ACTIONCOACH BUSINESS COACH FRANCHISEACTIONCOACH vs Snapchef INITIAL NY FRANCHISE FILINGSnapchef

Two franchise systems, side by side. For a software vendor, they are not the same opportunity.

More open target
ACTIONCOACH BUSINESS COACH FRANCHISEACTIONCOACH
wins 3 of 12 vendor rows

ActionCOACH is the play, and the gap isn’t close. With 138 franchised units adding 14% more units year-over-year, you’re looking at a living, breathing TAM that expands on its own. Average unit revenue of $193K is modest but real—these owners have cash flow, and they pay a combined 15% royalty and ad fund to a franchisor that enforces standards. That means they’re already conditioned to adopt mandated tools, which shortens your sales cycle from “why change” to “when do we deploy.” The procurement model is approved-supplier, giving you a structural path to become the endorsed vendor and lock in the entire system, not just single-unit deals.
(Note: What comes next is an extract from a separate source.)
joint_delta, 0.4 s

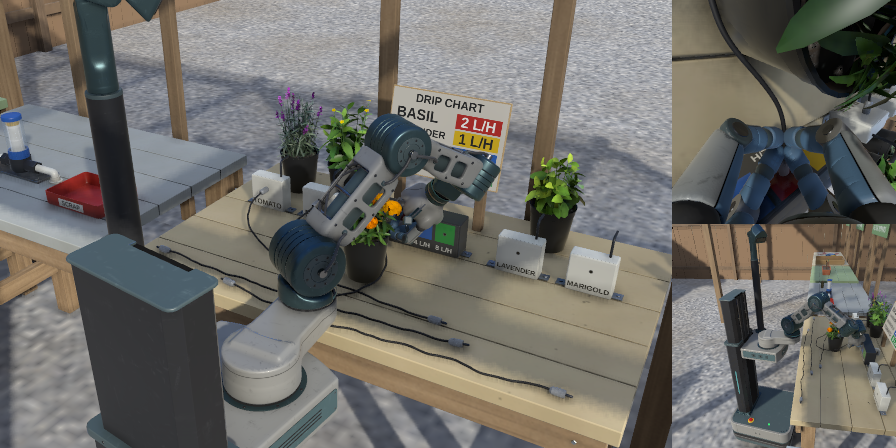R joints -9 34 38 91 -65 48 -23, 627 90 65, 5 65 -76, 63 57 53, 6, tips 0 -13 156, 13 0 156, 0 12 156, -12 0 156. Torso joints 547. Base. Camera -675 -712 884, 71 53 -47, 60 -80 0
Snapchef tempts with a lower royalty (6%) and a slightly higher investment ceiling that might imply deeper pockets per unit, but it’s a mirage. Four total units, zero franchised—there’s no buying group, no centralized budget, and no proof anyone can scale this concept. Selling into four owner-operated locations is high-touch, low-yield labor; you’d burn deal-desk resources on custom scoping for a TAM that won’t crack seven figures of ARR potential even at full penetration. The higher per-unit investment range doesn’t translate to software budget when every location is a standalone experiment with no franchisee network peer pressure to adopt.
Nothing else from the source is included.